Oposições entre os interesses da metrópole, da “aristocracia fundiária nacional” e da nascente burguesia comercial iniciam, assim, a interna e ainda atual luta entre a burguesia pelo domínio da direção política e econômica do Brasil. Conforme Caio,

A nossa evolução política segue portanto passo a passo a transformação econômica que se opera a

partir de meados do sec. XVII. Esta transformação, que se define pela maior penetração da economia da metrópole, repercute no terreno político pelo desaparecimento gradual da nossa autonomia local do primeiro século e meio de colonização. Desloca-se a autoridade das mãos dos proprietários, a antiga classe dominante, para as da Coroa portuguesa. (PRADO J C, 2012, p. 43)

E é deste conflito que se fundam as bases para a emancipação do jugo imperial, evidenciando na genética do Estado brasileiro o conchavo e a conciliação que preparam o terreno para a Independência. Assim nos mostra Caio :

A transferência da Corte portuguesa para o Brasil em 1908 veio a dar à nossa emancipação política um caráter que singulariza no conjunto do processo histórico da independência das colônias americanas. … Mas enquanto nas demais a separação é violenta e se resolve nos campos de batalha, no Brasil é o próprio governo metropolitano, premido pelas circunstâncias, embora ocasionais, que faziam da colônia a sede da monarquia, quem vai paradoxalmente lançar as bases da autonomia brasileira. (PRADO J C, 2012, p.44)

Esta questão, do caráter da evolução política do Estado, é fundamental para a percepção que busca alcançar uma ruptura radical das relações de poder, de propriedade e de trabalho. Conforme afirma Mazzeo,

A inexistência de condições que direcionassem a uma ruptura concreta de cunho revolucionário, com a estrutura socioeconômica colonial, possibilita à burguesia latifundiária que assuma o processo da independência e, posteriormente, crie um aparelho do Estado, dentro das diretrizes ideológicas, com o cuidado permanente de afastar

quaisquer iniciativas que apontassem para o perigo de transformações mais radicais (MAZZEO, 2015, p. 83).

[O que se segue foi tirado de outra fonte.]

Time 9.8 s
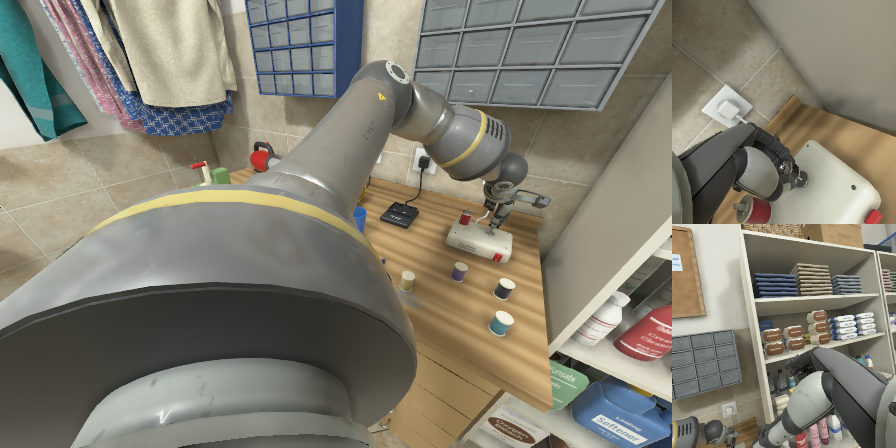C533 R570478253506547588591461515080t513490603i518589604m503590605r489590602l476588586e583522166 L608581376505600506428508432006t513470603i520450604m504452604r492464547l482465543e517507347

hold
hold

Outro passo que leva à evolução política do Brasil rumo à independência é o fim do trabalho escravo, portanto “integração sucessiva do país numa forma produtiva superior: a forma capitalista. As instituições primitivas como a escravidão, herdadas da antiga colônia, são varridas pelas novas forças produtivas que se vão formando e desenvolvendo no decorrer do século XIX.” (PRADO J C, 2012, p. 93). A abolição marca o cenário político brasileiro, mais uma vez, por conflitos internos à classe dominante: por um lado, os burgueses visando o desenvolvimento integralmente capitalista e, por outro, os senhores das grandes plantações que, com o fim da escravidão, ficam à deriva na falta de força de trabalho. Depreende-se daí que, com o fim do trafico negreiro e o inicio de relações de trabalho capitalistas, a forma e o conteúdo não suportavam mais o estado imperial burguês.

Resulta daí que a independência se fez por uma simples transferência pacífica de poderes da metrópole para o novo governo brasileiro. E na falta de movimentos populares, na falta de participação direta das massas neste processo, o poder todo é absorvido pelas classes superiores da ex-colônia, naturalmente as únicas em contato direto com o regente e sua política. Fez-se a Independência praticamente à revelia do povo; e se isto lhe poupou sacrifícios, também afastou por completo sua participação na nova ordem política. A Independência brasileira é fruto mais de uma classe que da nação tomada em conjunto. (PRADO J C, 2012, p.51)

Afirmando o caráter classista do projeto político para o Brasil, a suprir os interesses da classe dominante, afasta-se a participação da maioria da população, tornando exclusivo aos proprietários, sobretudo os rurais, a direção política do parlamento e os que almejavam alguma benfeitoria popular acabavam ou isolados ou cooptados pelo sistema. Assim é formado nosso Estado nacional, uma autocracia burguesa, embebida por privilégios, conchavos e corrupções típicos de uma relação nebulosa entre o público e o privado.